The United States and United Kingdom are leading the way in climate change scepticism, according to a recent survey which has found that one in three Americans and one in four Brits don’t believe climate change is a serious problem. By comparison, just four percent of Chinese and two percent of Malaysians agree.
The figures emerged from a YouGov survey ahead of historic climate change talks due to take place in Paris later this year. Global leaders will meet at the COP21 meeting to thrash out a new agreement on what to do about carbon emissions and global warming, despite no rise in temperatures being recorded for nearly two decades.
Meanwhile, the Pope is set to deliver an encyclical on the environment which is expected to urge Catholics world-wide to do their bit in driving down carbon emissions and halt the non-existent warming.
And for good measure, the BBC has been playing it’s part in softening up opposition to the measures likely to be proposed by ministers at the COP21. Earlier this month, Guido reported that the BBC’s environment correspondent Helen Briggs “treated readers to an account of how the signing of the Montreal Protocol saved the world by stopping the Ozone hole from expanding.”
By amazing coincidence, one of the scientists interviewed by Briggs believes there are parallels to be drawn between Montreal and Paris, saying: “The protocol provides a lesson for the future and we must hope that the coming climate change talks show the same foresight and result in a treaty that will benefit the whole planet”

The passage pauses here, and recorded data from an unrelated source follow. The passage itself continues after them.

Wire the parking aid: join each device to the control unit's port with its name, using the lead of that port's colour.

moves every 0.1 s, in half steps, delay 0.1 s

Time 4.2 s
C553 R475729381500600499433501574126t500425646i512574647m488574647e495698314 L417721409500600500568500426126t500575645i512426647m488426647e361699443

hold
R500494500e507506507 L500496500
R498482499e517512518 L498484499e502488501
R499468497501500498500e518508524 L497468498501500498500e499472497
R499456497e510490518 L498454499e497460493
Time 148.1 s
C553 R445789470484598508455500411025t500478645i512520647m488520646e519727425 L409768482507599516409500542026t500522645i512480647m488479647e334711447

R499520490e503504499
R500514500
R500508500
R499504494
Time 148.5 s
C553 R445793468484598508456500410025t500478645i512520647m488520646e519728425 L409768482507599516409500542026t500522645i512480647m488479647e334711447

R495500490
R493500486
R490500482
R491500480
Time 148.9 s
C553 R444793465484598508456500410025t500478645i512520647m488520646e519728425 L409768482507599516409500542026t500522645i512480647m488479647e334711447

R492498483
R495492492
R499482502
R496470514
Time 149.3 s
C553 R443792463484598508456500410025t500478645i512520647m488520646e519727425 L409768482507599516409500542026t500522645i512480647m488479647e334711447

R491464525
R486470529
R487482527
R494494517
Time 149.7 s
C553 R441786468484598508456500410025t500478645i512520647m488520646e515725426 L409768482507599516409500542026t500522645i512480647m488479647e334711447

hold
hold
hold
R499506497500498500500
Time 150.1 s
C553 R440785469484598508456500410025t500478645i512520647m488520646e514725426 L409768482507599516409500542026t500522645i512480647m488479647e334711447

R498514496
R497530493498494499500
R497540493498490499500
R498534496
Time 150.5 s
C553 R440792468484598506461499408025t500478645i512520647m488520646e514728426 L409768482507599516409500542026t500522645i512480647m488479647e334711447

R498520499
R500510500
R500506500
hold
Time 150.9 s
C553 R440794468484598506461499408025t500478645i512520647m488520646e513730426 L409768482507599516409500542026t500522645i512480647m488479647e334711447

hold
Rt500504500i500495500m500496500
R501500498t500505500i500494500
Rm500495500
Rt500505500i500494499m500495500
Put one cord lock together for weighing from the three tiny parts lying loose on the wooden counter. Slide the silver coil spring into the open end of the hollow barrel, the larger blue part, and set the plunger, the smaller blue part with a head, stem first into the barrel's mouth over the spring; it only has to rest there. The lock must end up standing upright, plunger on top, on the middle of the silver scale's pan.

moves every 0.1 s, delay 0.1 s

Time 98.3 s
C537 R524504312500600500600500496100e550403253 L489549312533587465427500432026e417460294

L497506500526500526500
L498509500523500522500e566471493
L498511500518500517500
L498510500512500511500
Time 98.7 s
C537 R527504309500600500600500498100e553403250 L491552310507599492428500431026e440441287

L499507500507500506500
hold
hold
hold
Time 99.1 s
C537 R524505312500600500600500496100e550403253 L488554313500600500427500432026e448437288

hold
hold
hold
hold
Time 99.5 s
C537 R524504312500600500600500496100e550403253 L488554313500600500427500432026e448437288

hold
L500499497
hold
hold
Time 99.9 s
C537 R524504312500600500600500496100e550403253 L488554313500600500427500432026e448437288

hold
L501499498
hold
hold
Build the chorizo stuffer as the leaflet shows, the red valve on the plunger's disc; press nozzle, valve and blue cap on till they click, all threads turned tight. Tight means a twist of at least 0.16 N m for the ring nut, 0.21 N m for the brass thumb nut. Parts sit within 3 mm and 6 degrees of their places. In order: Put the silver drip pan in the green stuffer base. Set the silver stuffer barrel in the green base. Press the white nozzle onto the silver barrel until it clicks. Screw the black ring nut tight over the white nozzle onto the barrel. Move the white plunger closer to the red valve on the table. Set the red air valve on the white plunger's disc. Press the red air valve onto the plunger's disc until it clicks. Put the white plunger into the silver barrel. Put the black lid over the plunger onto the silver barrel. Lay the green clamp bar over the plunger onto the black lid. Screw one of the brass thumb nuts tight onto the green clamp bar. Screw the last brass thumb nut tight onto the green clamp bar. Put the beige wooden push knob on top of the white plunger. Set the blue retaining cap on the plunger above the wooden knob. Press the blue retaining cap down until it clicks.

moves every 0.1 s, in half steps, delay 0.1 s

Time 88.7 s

But the public aren’t buying it. Earlier this month, YouGov asked 1667 British people “How serious a problem, if at all, do you consider climate change (or global warming) to be?” 20 percent said they thought it was not very serious, and a further six percent said that it was not serious at all.
Across the pond they’re even more sceptical: of the 1000 Americans asked, 16 percent said it was not very serious, and another 16 percent said it was not serious at all.
Our European cousins are also fairly sceptical: a combined total of 23 percent of Finns and 22 percent of Norwegians thought that it was nothing much to worry about. France was the least sceptical nation, with just one in ten French people relaxed about climate change. In Germany, 50 percent of those asked thought it was a “very serious problem”.
Yet across Asia and the Pacific, people are much more concerned about climate change. Just two percent of Malaysians, three percent of Indonesians and four percent of Chinese thought climate change was nothing to worry about. Thailand was the most sceptical Asia/ Pacific nation surveyed – six percent of their population are unconcerned about climate change.
Conversely, 82 percent of Indonesians and 69 percent of Malaysians think climate change is very serious.
The pattern was similar when participants were asked what their country’s strategy should be at the upcoming COP21 talks. Just one percent of people from China, Hong Kong, Indonesia, Malaysia, Singapore and Thailand respectively thought that their governments should “not agree to any international agreement that addresses climate change”.
60 percent of the Chinese and Hong Kong participants want their governments to “play a leadership role in setting ambitious targets to address climate change as quickly as possible,” as do 57 percent of Indonesians.
At the other end of the scale, 44 percent of Americans wanted their country to play a leading role, while 17 percent wanted their government to do nothing. In the UK, those figures were 41 percent and seven percent respectively. 21 percent of Americans also thought that their government was already doing too much to tackle climate change, as did 14 percent of Brits.
Perhaps the discrepancy is down to the fact that ‘doing something’ invariably means countries such as the US and UK giving away vast sums of taxpayers’ money to countries such as China and Indonesia.
At the last major climate summit to take place, at Copenhagen in 2009, rich countries promised to hand over at least $100 billion (£65 billion) a year to developing countries by 2020. So far much of the money has not been forthcoming, but Laurent Fabius, the French foreign minister, who will preside over the Paris talks, has now said that it must be handed over as a way of securing trust between the nations.
Speaking over the weekend, he said: “The question of financing is, in fact, decisive for reaching an agreement in Paris.
“The promise of Copenhagen must be kept, absolutely – it is the basis of trust, and for many countries it is the condition of reaching agreement. Therefore, it is a priority as president [of the negotiations].”
Last September China delivered a document to the UN stipulating that it will not cut any emissions unless the West pays up. The document reiterated that China’s action on climate change was “dependent on the adequate finance and technology support provided by developed country parties” to any new climate accord, and that the payments must come from “new, additional, adequate, predictable and sustained public funds.”